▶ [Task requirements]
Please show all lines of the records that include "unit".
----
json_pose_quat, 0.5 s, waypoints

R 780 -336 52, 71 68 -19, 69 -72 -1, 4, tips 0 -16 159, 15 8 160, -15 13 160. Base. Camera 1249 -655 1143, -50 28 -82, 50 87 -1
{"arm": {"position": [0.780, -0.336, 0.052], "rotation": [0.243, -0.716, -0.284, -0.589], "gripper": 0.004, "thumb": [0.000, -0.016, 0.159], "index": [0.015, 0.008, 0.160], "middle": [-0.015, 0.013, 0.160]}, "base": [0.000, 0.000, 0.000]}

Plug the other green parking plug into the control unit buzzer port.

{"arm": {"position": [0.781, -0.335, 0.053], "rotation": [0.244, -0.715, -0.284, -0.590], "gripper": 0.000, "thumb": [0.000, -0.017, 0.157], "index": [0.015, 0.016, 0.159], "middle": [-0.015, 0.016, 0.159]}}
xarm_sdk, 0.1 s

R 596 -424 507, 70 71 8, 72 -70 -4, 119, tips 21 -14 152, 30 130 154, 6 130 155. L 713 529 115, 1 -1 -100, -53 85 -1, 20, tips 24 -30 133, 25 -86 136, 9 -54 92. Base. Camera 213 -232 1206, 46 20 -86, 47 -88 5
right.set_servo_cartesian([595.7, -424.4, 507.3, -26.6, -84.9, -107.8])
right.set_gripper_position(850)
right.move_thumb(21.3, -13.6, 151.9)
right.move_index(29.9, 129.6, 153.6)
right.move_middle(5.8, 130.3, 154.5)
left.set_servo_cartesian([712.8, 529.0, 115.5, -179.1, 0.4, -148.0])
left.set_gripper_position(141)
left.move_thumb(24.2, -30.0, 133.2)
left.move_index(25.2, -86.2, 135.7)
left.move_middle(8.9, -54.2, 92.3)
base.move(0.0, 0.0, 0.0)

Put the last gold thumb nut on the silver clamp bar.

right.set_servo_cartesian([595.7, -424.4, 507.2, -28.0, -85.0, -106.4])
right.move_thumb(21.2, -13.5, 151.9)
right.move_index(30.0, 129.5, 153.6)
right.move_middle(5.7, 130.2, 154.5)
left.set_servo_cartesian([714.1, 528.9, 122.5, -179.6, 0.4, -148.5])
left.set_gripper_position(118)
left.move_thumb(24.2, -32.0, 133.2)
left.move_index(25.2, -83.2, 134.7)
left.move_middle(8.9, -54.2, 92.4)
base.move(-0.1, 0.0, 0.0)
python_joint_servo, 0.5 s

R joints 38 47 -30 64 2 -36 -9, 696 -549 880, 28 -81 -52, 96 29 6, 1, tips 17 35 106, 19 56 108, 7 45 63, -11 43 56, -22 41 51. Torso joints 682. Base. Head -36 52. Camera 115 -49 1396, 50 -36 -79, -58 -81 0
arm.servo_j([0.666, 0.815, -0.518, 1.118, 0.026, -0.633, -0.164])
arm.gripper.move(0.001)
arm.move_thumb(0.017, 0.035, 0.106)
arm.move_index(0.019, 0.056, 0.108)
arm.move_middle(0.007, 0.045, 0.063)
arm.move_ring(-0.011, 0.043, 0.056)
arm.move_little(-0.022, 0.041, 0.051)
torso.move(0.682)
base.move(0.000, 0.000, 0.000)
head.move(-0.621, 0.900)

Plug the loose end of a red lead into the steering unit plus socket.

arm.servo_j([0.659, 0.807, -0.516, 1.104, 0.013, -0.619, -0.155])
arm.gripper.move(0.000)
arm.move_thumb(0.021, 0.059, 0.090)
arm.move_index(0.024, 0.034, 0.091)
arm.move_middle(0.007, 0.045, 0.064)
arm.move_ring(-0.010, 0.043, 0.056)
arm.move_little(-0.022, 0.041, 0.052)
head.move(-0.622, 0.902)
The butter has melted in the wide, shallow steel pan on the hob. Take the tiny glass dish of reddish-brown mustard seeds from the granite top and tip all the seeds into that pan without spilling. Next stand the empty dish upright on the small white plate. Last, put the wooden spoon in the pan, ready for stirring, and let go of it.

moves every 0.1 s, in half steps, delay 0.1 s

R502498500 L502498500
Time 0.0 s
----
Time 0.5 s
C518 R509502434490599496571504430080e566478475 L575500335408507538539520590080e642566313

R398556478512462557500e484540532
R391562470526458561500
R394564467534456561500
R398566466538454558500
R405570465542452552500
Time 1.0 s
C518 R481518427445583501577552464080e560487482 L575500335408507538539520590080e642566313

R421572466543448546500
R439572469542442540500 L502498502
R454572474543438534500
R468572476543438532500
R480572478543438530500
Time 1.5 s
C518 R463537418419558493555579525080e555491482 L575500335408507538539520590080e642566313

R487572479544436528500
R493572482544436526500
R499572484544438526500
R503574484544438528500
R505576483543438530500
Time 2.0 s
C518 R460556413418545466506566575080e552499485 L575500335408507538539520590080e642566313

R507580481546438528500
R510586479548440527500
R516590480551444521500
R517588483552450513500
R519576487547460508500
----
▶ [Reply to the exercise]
Plug the other green parking plug into the control unit buzzer port.
Plug the loose end of a red lead into the steering unit plus socket.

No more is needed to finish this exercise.